Measurements of my KTM pistons and bore showed my pistons had very very little wear (practically negligable) and the choice of A or B pistons was much more important than if a piston was worn. I would also guess manufacturing tolerances may be larger than the wear amount. Also the Nikasil bore was worn to 1/2 the KTM spec in about 8 years so nothing to worry about there. For visible marks in the bore which you cannot feel I would not worry about them in terms of them compromising engine performance though bear in mind it means that something has scraped the bore - usually there are corresponding piston marks though it could be something jammed between the piston/bore - anyway these seemed quite common and did not affect my engine.
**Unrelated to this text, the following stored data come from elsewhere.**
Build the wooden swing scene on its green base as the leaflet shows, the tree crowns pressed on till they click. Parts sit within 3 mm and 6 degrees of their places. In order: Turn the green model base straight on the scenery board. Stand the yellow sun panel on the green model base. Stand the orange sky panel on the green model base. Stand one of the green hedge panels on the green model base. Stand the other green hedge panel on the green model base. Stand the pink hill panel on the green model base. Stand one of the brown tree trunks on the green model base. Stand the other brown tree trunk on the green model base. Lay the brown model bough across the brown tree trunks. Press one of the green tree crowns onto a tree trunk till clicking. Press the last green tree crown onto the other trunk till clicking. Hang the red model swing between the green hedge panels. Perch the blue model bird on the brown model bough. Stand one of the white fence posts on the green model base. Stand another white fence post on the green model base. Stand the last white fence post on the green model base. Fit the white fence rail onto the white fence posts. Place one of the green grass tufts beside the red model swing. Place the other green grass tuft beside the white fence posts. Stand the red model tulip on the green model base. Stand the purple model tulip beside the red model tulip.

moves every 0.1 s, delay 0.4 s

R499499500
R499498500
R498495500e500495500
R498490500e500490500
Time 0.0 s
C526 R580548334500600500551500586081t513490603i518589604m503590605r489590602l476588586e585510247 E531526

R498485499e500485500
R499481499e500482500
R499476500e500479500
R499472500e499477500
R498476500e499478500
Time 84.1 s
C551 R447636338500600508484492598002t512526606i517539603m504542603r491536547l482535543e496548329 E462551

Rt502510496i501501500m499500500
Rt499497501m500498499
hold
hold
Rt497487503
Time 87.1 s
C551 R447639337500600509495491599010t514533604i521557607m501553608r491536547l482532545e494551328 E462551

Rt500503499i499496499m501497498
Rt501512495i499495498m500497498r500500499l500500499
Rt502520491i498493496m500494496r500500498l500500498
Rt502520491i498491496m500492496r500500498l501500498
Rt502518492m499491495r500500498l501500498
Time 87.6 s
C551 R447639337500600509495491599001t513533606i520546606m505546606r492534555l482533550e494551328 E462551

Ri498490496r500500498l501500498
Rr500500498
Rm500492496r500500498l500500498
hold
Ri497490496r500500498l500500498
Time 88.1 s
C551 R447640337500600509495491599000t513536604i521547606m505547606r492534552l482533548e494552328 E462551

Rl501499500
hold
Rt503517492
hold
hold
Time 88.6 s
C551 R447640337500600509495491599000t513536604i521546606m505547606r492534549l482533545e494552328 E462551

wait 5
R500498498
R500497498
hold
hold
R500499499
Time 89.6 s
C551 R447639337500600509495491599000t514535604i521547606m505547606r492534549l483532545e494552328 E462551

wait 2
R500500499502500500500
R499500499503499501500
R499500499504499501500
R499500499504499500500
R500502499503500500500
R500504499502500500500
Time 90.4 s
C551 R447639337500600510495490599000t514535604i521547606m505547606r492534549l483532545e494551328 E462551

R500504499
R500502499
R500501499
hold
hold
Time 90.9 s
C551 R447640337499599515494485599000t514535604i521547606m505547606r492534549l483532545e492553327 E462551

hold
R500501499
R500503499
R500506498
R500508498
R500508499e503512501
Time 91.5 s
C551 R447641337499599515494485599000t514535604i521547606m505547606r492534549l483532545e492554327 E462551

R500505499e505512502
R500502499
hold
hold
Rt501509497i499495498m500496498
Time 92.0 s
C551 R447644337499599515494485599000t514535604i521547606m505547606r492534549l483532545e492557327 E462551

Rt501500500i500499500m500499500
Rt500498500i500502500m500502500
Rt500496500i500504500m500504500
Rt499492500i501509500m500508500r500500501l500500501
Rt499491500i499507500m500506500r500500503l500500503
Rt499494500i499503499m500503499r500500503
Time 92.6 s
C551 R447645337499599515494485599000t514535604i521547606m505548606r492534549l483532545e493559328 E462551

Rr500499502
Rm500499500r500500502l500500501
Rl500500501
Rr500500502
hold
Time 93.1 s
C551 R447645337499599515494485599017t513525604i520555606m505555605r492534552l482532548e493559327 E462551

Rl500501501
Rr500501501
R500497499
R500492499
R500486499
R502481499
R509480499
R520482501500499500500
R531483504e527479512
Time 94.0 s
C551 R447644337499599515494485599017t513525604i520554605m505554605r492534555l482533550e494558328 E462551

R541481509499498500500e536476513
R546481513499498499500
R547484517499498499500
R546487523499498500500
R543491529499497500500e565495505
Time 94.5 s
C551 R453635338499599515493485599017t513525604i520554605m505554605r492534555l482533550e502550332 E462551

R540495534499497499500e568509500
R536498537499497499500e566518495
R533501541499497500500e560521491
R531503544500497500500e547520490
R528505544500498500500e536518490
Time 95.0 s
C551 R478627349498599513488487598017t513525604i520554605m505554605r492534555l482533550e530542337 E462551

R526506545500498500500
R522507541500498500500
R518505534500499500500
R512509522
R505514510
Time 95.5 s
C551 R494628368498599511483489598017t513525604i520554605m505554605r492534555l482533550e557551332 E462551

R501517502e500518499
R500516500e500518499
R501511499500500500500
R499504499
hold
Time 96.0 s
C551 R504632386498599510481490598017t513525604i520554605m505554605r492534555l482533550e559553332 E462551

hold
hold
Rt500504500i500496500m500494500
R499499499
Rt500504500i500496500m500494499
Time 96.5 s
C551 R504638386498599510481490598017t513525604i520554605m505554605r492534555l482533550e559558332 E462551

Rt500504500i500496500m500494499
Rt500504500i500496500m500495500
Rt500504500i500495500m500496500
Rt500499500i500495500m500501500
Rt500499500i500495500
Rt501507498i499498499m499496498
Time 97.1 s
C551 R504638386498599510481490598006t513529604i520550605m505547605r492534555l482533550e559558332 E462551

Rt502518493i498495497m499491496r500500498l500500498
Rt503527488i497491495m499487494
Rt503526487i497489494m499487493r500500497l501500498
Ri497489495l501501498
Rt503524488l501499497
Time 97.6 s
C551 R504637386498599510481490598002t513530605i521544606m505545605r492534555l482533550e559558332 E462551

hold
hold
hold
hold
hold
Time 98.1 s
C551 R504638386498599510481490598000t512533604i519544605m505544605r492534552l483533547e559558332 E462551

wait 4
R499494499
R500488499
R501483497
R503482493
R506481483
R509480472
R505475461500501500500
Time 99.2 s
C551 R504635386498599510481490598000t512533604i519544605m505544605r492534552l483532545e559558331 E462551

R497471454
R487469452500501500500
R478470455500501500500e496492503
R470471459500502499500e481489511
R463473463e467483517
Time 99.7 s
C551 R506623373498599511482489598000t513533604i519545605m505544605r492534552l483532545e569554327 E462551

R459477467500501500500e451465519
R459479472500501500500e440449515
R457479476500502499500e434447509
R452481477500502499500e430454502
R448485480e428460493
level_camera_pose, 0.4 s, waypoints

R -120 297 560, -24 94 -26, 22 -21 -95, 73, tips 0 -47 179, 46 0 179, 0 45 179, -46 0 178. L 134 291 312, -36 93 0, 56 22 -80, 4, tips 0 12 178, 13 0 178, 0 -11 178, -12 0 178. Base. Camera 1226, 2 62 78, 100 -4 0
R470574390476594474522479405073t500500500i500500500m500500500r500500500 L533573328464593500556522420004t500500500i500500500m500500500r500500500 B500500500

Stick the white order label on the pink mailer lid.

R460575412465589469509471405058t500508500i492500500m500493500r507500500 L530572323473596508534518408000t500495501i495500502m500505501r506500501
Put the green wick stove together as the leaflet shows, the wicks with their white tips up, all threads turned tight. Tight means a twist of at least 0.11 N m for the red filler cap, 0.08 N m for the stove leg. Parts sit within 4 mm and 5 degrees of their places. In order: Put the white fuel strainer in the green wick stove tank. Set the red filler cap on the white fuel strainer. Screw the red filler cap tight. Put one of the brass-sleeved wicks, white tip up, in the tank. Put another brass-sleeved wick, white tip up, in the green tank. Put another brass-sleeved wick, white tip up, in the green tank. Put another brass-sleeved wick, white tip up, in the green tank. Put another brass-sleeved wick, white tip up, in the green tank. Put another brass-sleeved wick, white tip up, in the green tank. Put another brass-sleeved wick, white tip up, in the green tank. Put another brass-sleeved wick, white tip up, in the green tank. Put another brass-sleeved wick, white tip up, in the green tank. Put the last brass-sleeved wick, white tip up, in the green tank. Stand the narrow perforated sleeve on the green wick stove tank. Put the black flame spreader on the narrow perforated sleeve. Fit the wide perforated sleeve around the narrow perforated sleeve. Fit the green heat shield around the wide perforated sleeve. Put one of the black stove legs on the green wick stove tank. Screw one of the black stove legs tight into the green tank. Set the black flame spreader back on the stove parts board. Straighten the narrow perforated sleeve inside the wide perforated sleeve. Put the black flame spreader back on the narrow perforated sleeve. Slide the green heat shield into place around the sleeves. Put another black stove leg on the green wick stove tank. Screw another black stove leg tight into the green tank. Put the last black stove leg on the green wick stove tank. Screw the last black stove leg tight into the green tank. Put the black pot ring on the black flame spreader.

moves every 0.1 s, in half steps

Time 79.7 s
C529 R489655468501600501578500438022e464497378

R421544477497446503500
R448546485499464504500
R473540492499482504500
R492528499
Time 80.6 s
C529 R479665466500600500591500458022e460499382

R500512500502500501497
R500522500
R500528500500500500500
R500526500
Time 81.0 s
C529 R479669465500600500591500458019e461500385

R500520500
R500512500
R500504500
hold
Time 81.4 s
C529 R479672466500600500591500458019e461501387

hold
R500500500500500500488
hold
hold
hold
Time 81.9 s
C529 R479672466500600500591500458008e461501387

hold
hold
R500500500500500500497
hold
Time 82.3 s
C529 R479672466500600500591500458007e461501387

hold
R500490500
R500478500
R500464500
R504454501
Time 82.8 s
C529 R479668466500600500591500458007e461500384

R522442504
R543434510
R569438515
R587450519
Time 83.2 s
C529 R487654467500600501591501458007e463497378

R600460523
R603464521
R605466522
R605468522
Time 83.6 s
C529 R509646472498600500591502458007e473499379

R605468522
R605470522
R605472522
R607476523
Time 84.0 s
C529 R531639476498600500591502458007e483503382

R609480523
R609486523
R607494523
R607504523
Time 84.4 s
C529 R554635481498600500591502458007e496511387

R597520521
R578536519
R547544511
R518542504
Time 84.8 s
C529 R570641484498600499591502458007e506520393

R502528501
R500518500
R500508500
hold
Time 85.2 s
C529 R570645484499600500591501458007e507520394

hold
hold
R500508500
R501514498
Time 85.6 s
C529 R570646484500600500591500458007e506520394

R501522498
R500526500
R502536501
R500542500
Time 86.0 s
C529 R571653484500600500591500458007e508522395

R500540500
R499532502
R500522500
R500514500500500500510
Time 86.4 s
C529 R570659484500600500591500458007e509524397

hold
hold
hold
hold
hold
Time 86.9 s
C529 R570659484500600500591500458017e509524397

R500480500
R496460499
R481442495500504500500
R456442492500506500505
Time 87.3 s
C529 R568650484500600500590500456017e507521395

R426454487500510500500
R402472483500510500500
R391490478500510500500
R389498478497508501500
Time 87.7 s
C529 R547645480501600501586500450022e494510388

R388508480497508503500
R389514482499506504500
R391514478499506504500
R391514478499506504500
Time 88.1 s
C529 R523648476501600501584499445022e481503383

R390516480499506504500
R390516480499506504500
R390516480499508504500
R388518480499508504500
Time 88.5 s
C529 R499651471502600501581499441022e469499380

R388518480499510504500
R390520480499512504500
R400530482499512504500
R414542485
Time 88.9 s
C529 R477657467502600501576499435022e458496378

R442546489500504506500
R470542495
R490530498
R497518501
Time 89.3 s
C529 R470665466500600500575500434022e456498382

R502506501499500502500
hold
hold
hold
As mentioned above with the compression meter I use this to decide when to replace rings etc rather than number of hours - seems like a smart way to do it and will probably extend changes on the 300 a long time as they seem to have very little wear.

At what point did your replacement piston get jammed in the bore? i.e. at the skirt or ring area? - again bear in mind the piston is barrel shaped would the top fit in first? Piston selection A or B seemed like a black art on the KTM since no-one accurately measures bores and pistons and even when I did trying to get a spec for minumum clearance was difficult. Also the shops advice (speak to some-one who replaces a lot of pistons) was that after the first ring change you coul dfit the bigger piston on a KTM but again as I remember manufacturing tolerances seemed to play a much bigger part the relative tolerances. At least if you put the same sized piston in you know you are safe though if most people fit the bigger piston you should be fine with that.
 
I posted some pics in the photo section. take a look at them and let me know if you see anything to be concerned about. ring end gap is between .38 and.35mm. service manual says it shoud be between .8 and .5 ... whats up wit dat??

are those vertical lines in the jug anything to be concerned about?? you can't feel them with your finger. is that from the piston skirt moving around??

I would say both your rings are worn since you are getting a reasonable amount of combustion gas past the rings leaving the black/brown deposits on there.